Going to disagree slightly, but agree in other respects.
As per book one, they arrived on March 12th, 2005. Fraps existed at the time, and some limited streaming(more like podcasting, as it wasn't real-time) type options existed at the time. But you're correct that virtually nobody was making money off of video streams at that point. WoW released on the 23rd of November, 2004 for example and didn't really hit its stride in pop culture until 2006. Now granted, things were in a quasi-limbo for another year of so after the Faey arrive, and the entertainment sector specifically was left alone. But (game) streaming didn't really start to be "a thing" until the tail end of TBC(so 2008-ish) as I recall and even then that was pretty fringe. More people had computers and bandwidth to be able to do it(and the compression algorithms) by then, but not many.
Of course, in the alternate time-line with the Faey and an entertainment sector that gets to jump from Pentium 4's to moleculartronics and Faey telecommunications tech. It's very possible that streaming had a large and much more significant uptick in use much earlier in that timeline because the technology progression is MUCH more rapid but it would be post-subjugation. Of course, we can also "hand-wave" this by citing an unreliable narrator and just say Jason is speaking off-the-cuff on the matter, as we're 17+ years after the Subjugation began, so he could be getting dates confused on when certain things happened.

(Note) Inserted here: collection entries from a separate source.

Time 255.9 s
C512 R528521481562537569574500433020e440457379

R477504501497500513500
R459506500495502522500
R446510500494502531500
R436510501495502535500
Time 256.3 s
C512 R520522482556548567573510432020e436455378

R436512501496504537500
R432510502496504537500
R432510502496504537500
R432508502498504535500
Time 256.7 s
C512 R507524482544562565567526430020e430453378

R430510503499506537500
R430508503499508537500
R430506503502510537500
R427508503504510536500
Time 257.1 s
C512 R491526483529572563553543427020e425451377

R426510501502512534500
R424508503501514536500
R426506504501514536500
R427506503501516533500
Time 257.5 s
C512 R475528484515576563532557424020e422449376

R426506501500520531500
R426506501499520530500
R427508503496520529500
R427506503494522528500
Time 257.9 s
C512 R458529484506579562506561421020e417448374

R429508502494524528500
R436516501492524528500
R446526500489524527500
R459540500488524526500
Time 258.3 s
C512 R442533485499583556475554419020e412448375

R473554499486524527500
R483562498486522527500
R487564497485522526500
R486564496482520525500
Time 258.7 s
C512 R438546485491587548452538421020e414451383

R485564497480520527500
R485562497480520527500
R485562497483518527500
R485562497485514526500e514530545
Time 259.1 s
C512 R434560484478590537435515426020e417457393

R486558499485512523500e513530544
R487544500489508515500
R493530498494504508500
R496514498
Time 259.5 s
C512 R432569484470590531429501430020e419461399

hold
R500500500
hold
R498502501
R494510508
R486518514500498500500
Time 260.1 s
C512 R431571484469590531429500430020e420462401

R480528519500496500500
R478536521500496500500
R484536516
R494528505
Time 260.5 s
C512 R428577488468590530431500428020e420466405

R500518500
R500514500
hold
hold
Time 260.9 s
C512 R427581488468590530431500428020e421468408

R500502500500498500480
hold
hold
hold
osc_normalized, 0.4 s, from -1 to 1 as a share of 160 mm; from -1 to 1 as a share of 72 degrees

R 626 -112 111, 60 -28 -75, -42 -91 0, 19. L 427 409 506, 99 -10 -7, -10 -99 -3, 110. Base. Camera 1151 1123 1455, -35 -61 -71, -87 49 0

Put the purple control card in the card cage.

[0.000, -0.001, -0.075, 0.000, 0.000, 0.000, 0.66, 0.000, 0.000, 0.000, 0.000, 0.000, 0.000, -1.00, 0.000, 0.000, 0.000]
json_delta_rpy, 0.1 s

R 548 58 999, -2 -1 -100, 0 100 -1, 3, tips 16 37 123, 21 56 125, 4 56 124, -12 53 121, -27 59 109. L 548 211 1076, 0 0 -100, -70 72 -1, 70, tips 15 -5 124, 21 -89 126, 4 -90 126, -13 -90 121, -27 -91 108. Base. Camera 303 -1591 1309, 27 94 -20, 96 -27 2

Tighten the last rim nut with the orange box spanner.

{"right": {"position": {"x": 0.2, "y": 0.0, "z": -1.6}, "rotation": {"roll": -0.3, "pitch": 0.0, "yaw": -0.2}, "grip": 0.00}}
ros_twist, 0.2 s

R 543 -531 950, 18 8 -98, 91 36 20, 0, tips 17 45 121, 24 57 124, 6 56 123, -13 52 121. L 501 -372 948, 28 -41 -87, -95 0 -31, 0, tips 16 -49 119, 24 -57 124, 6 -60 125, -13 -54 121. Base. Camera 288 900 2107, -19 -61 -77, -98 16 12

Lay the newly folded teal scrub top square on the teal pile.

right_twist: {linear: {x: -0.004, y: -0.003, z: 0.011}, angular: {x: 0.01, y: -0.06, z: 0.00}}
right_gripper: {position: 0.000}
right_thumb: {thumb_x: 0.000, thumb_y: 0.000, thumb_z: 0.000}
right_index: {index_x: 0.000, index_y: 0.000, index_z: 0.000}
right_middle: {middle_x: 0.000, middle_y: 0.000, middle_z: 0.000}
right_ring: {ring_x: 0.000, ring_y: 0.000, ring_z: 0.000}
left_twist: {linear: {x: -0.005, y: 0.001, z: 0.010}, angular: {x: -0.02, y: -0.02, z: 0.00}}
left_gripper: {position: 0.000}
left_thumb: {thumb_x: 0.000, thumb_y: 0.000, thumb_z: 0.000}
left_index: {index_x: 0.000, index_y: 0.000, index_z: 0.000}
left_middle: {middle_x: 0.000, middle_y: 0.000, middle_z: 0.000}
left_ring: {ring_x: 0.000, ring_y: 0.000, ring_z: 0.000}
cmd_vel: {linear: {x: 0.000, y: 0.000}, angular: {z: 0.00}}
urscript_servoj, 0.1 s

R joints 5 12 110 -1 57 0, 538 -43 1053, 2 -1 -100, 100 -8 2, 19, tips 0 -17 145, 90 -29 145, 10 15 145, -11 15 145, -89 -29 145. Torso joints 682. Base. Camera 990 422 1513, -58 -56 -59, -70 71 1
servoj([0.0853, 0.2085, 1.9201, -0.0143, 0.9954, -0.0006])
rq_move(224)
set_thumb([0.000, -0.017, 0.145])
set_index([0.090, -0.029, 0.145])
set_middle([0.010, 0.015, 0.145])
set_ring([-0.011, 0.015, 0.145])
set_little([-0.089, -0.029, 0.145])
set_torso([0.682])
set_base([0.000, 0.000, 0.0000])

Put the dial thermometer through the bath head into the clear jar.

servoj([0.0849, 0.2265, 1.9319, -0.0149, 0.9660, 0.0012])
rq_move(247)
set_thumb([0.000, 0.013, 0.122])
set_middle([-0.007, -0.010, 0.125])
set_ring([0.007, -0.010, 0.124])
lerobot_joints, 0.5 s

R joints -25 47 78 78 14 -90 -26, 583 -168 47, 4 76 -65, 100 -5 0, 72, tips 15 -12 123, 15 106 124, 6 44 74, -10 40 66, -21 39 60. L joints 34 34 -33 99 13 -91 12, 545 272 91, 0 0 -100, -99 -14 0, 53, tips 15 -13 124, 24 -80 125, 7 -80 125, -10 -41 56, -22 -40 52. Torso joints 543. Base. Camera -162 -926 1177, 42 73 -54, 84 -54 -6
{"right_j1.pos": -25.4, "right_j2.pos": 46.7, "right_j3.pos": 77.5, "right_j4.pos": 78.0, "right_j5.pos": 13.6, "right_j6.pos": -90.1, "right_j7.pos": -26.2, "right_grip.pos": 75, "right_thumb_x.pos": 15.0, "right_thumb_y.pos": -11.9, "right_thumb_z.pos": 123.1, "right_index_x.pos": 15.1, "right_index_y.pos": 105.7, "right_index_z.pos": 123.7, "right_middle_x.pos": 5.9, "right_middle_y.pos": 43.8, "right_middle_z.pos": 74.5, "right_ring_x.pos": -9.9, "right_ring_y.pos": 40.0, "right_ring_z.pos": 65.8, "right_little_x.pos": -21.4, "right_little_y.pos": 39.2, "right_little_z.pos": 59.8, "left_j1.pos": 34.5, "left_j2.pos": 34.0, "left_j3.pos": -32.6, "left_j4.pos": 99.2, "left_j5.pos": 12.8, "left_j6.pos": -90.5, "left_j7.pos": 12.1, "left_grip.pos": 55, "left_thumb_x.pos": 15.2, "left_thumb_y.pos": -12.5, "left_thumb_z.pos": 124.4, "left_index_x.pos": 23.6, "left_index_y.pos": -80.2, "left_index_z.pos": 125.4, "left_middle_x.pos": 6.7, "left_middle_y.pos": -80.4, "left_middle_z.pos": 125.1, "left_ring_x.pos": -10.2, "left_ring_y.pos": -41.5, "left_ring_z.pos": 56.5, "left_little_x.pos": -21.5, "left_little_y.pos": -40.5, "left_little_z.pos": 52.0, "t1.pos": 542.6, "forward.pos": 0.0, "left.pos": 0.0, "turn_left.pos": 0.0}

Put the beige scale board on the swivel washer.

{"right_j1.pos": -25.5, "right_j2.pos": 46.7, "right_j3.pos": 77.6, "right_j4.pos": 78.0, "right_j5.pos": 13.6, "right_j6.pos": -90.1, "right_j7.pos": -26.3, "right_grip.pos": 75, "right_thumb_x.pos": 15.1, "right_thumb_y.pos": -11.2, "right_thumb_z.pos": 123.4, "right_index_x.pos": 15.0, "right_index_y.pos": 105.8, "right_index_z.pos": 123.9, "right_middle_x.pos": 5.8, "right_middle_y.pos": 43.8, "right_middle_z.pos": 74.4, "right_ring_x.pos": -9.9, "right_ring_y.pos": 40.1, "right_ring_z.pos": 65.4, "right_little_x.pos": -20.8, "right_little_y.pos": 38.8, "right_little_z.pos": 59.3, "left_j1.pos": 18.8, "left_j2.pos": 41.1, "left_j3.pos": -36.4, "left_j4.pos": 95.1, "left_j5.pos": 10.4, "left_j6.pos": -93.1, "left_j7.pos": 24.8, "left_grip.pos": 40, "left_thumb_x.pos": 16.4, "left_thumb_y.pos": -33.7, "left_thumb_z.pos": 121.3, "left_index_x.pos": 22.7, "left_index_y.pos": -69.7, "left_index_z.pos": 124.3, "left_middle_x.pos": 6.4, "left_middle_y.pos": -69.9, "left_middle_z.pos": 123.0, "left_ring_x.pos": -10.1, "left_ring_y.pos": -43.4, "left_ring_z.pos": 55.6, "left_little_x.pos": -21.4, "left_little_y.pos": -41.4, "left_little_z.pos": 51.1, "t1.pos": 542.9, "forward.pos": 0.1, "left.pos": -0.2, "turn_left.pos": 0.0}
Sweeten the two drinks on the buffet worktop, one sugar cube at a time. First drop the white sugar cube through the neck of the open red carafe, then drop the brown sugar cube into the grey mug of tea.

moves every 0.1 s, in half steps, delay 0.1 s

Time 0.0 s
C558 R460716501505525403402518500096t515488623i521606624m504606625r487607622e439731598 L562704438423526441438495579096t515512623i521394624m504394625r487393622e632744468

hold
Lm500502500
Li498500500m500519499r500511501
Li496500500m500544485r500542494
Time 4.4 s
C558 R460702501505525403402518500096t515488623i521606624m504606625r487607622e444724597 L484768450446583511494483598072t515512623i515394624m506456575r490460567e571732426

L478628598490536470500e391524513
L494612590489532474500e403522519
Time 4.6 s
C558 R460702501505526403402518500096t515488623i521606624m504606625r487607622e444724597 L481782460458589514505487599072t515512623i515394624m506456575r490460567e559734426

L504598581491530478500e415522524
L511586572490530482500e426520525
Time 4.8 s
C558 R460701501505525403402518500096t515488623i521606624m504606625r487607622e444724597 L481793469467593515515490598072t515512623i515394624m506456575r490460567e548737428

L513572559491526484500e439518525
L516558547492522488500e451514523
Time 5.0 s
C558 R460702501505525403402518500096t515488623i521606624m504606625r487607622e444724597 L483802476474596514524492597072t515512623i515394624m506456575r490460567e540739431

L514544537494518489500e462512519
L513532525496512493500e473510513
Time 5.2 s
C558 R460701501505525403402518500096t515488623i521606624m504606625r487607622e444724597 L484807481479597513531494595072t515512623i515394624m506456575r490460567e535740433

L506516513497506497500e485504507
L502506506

"E-Sports" on the other hand, were already very much a thing by 2004/2005, Starcraft had been holding major competitive events in Korea for years by then. Many FPS games also were routinely holding (un)official tournaments with substantial prize pools, and the more official tournaments would have had the resources to live-stream what was going on. So while
professional streamers(non-competitive) were almost unheard of in 2004/2005,
professional gamers(competitive) were definitely out there by then and some were making six figure incomes even then.
Most of the earliest streamers to get appreciable traction were professional (competitive) gamers as they had the name recognition. And I guess that's where things can get annoying for people trying to research that stuff now and trying to figure out exactly what was happening when.